冷卿月仰头看着他,这个姿势让她颈项完全暴露,脆弱得仿佛轻轻一折就会断裂。
但她眼神没有退缩。
“我不需要您的信任,始祖大人。”她轻声说,声音在极近的距离里,带着一种奇异的蛊惑力。
“我只需要您的利益判断,当我们绑在一条船上,一荣俱荣,一损俱损时,信任与否,还重要吗?
我会让您看到我的价值,看到我能带来的‘新秩序’,远比维持旧有的、对您们充满敌意的局面,更符合血族的利益。”
她抬起手,冰凉的指尖,轻轻触碰到他撑在扶手上的、苍白的手背。
那一小片肌肤冰冷坚硬,如同大理石。
“我们可以订立契约,以血为盟,以灵魂为质,确保我们的合作,不会因为任何一方的背弃而崩毁。”
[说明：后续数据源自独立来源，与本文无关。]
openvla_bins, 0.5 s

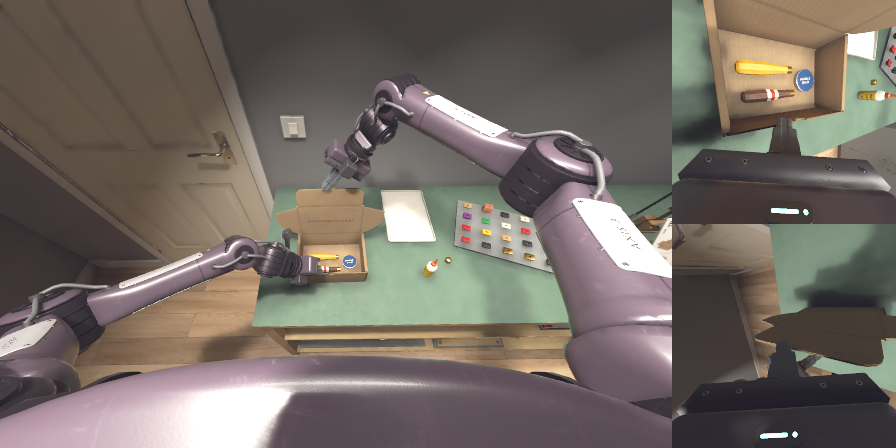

她的指尖微微用力,仿佛要透过那冰冷的皮肤,触碰到底下同样冰冷血液的流动。
“您敢吗,艾德里安?敢不敢赌上一些古老的习惯和谨慎,换一个可能截然不同的未来?”
艾德里安的瞳孔微微收缩。
他低头,看着那只搭在自己手背上的、纤细却坚定的手。
又缓缓抬起眼,对上她银蓝色眼眸中那片燃烧的、近乎妖异的野心之火。
他忽然低低地笑了起来。
笑声在空旷的房间里回荡,带着一种欣赏,一种了然,或许还有一丝被挑起的、属于古老存在的兴致。
“以血为盟,以灵魂为质……”他重复着,暗红眼眸深深望进她眼底,“您真是一个……迷人的疯子,阿璃月。”
他反手,握住了她触碰自己的那只手。
他的手掌同样冰冷,力道却不容置疑。
然后,他缓缓低下头。
冰冷的嘴唇,落在她微凉的指尖上。
不是一个吻,更像是一个烙印,一个古老的、属于血族的礼仪。
“那么,”他抬起眼,暗红眼眸里闪烁着危险而迷人的光。
“让我们来谈谈……这份契约的细节,以及您所谓的‘新秩序’,究竟是什么样的。”